Par un arrêt du 2 décembre 2009, la chambre sociale confirme que l'employeur a l'obligation de rémunérer le salarié protégé pendant la période écoulée entre le retrait de son habilitation et son licenciement. En l'espèce, le sous-préfet de Seine-Saint-Denis avait, par décision du 22 septembre 2006, retiré l'habilitation pour travailler sur la zone aéroportuaire de Roissy Charles de Gaulle donnée au salarié d'une société employé en qualité de manutentionnaire piste qui, par ailleurs, était délégué du personnel suppléant. Par lettre du 7 novembre 2006, l'employeur informa son salarié que son contrat de travail serait suspendu ainsi que sa rémunération, à compter du 5 décembre. L'autorisation de licencier fut refusée par l'inspecteur du travail le 20 février 2007 et après rejet d'une demande nouvelle d'habilitation par l'autorité administrative, l'inspecteur du travail autorisa finalement le licenciement le 25 janvier 2008.
Le salarié demanda alors le paiement d'une somme provisionnelle à titre de rappel de salaires pour la période allant du 5 décembre 2006 à son licenciement. Sa demande fut accueillie par la cour d'appel qui considéra qu'il appartenait à l'employeur – dans l'impossibilité de licencier son salarié qui ne pouvait plus, du fait du retrait de son badge d'accès aux zones sécurisées, occuper son poste – de fournir au salarié un travail et, surtout, de maintenir sa rémunération jusqu'à ce qu'intervienne éventuellement une nouvelle décision autorisant le licenciement.

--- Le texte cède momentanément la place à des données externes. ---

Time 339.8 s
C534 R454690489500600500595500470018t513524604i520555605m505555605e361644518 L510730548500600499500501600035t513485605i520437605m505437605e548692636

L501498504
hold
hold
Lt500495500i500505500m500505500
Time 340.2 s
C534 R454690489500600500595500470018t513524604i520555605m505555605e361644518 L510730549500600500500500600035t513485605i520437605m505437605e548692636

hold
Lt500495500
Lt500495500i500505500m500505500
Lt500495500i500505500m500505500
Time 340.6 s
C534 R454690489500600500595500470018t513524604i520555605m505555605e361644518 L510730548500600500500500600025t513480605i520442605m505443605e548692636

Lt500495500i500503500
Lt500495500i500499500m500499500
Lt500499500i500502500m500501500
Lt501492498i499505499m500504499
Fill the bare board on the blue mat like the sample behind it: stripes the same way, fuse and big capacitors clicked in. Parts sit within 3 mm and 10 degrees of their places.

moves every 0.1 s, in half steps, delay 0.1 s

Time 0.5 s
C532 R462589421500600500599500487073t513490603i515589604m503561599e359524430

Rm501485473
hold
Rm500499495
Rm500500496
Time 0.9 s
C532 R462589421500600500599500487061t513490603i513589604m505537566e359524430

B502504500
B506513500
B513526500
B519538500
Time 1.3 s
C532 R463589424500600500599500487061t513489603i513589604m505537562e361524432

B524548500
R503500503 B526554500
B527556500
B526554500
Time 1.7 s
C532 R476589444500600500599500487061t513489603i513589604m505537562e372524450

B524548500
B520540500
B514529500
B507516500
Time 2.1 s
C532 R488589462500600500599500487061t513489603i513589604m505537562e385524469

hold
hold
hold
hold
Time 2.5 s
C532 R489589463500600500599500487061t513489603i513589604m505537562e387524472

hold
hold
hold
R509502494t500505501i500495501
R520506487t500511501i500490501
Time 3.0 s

Cette solution est donc confirmée par la Cour de cassation qui rappelle que « les dispositions relatives au licenciement des salariés investis de fonctions représentatives instituent au profit de ces salariés, dans l'intérêt de l'ensemble des travailleurs qu'ils représentent, une protection exceptionnelle et exorbitante du droit commun qui interdit à l'employeur de rompre le contrat de travail sans respecter le dispositif destiné à garantir cette protection » (art. L. 2421-3 C. trav.) et précise qu'« il en résulte qu'en cas de retrait de l'habilitation administrative nécessaire à l'exercice de ses fonctions, l'employeur est tenu non seulement de conserver le salarié dans l'entreprise, mais encore de le rémunérer jusqu'à l'obtention de l'autorisation de licenciement délivrée par l'inspecteur du travail ». Elle en conclut que l'obligation de l'employeur de rémunérer le salarié pendant la période écoulée entre le retrait de d'habilitation et le licenciement n'était pas, en l'espèce, sérieusement contestable.
Soc. 2 déc. 2009
Référence
■ Article L. 2421-3 du Code du travail
« Le licenciement envisagé par l'employeur d'un délégué du personnel ou d'un membre élu du comité d'entreprise titulaire ou suppléant, d'un représentant syndical au comité d'entreprise ou d'un représentant des salariés au comité d'hygiène de sécurité et des conditions de travail est soumis au comité d'entreprise, qui donne un avis sur le projet de licenciement.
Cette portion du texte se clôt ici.